The Methods= attribute has been striken :-(. It was motivated by the observation that textsearch interactions in WWW go like this:
  1. Doc A says "click here[23] to see the index"
  2. user clicks
  3. client fetches link 23, "http://host/index"
  4. displays "cover page" document
  5. user enters FIND abc
  6. client fetches "http://host/index?abc"
  7. search results are displayed
Wheras in gopher, you get to save a step if you like:
  1. Doc A says "click here[23] to search the index"
  2. user clicks
  3. client displayes "enter search words here: " dialog
  4. user enters FIND abc
  5. client fetches "http://host/index?abc"
  6. search results are displayed
So to specify the latter, you would create a link with Methods=textsearch.
>    I added LinkEnds= so that the various linking elements will
>    completely conform to the clink and ilink forms.  The presence
>    of the LinkEnds= attribute does not imply required support
>    for this type of linking, but it does make HTML more consistent
>    with other DTDs that do use the LinkEnds= attribute form.
>
>    Note that 10744 shows the attribute name for the ILINK form
>    to be 'linkend', not 'linkends'.  I consider this to be a
>    typo, as there's no logical reason to disallow multiple anchors
>    from a clink and lack of it puts an undue requirement of
>    specifying otherwise unneeded nameloc elements.  In any case,
>    an application can transform linkends= to linkend= plus a
>    nameloc, so it doesn't matter in practice.

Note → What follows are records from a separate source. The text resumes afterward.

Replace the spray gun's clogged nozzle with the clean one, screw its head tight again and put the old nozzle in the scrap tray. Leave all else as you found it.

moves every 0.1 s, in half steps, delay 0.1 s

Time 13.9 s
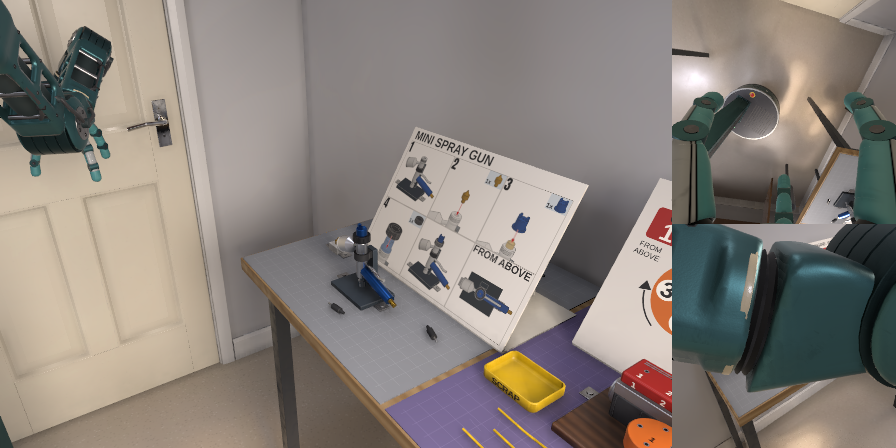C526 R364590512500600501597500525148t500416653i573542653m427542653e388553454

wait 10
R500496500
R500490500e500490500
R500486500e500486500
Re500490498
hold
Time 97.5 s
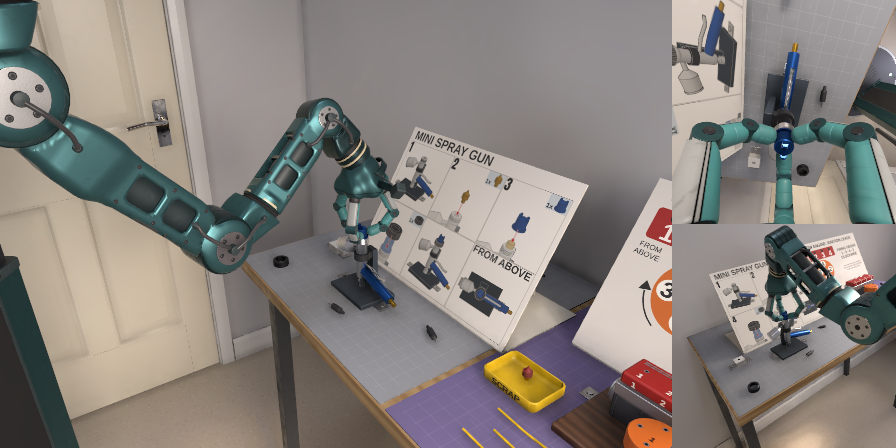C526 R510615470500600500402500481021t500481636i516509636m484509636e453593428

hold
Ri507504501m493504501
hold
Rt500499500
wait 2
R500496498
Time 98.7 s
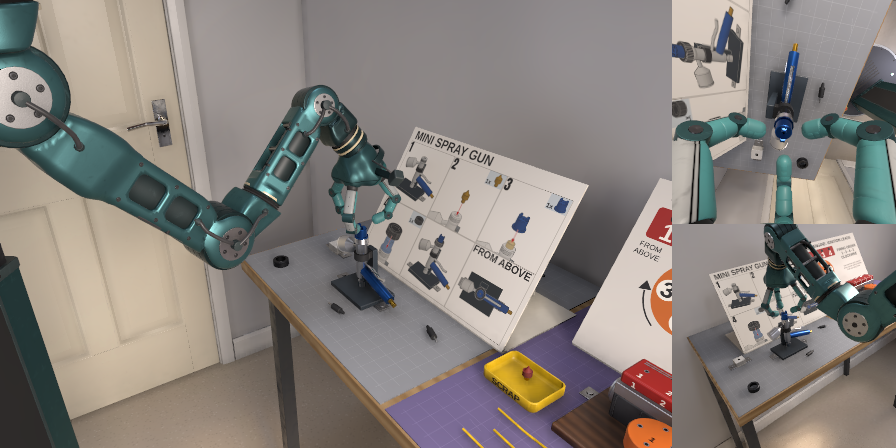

Are there any HyTime implementations out there? Do they use 'linkend' or 'linkends'? It's hard to beleive that HyTime became a standard without a proof-of-concept implementation.
>
><!ELEMENT P     - O EMPTY -- separates paragraphs -->
><!--=== WEK ==========================================================
>
>    Design note:  This seems like a clumsy way to structure information.
>                  One would expect paragraphs to be containing.
>
>    ==================================================================-->
Yeah, well, try implementing end tag inference in <1000 or so lines of code. Maybe we'll get it right next time...
><!ELEMENT DL    - -  (DT | DD | P | %hypertext;)*>
><!--    Content should match ((DT,(%hypertext;)+)+,(DD,(%hypertext;)+))
>        But mixed content is messy.
>  -->
><!--=== WEK ============================================================
>
>    Design note:  This content should be:
>
>    <!ELEMENT DL  - - (DT+, DD)+ >
>    <!ELEMENT (DT | DD) - O (%hypertext;)* >
>
>    There's no reason for DT and DD to be empty.  Perhaps there was
>    some confusion about the problems with mixed content?  There are
>    none here.
>
>    These comments apply to the other list elements as well.
>
>    ====================================================================-->
The problem is that DL, DT, DD, UL, OL, and LI were marked up in extant HTML documents as if minimization were supported. But I didn't want to introduce minimization into the implementation, so I made the DT, DD, and LI elements empty.

It's possible I'm confused about mixed content, but the way I understand it, you don't want to use mixed content except in repeatable or groups because authors will stick whitespace in where it is meant to be ignored but it won't be.

>
><!-- Character entities omitted.  These should be separate from
>     the main DTD so specific applications can define their values.
>     ISO entity sets could be used for this.
>  -->
Another point I should have explained in the DTD: the WWW application specifies that HTML uses the Latin-1 character set, and that the Ouml entity represents exactly that character from the Latin-1 character and not some system specific thingy. Translation to system character sets is done outside of the SGML parser.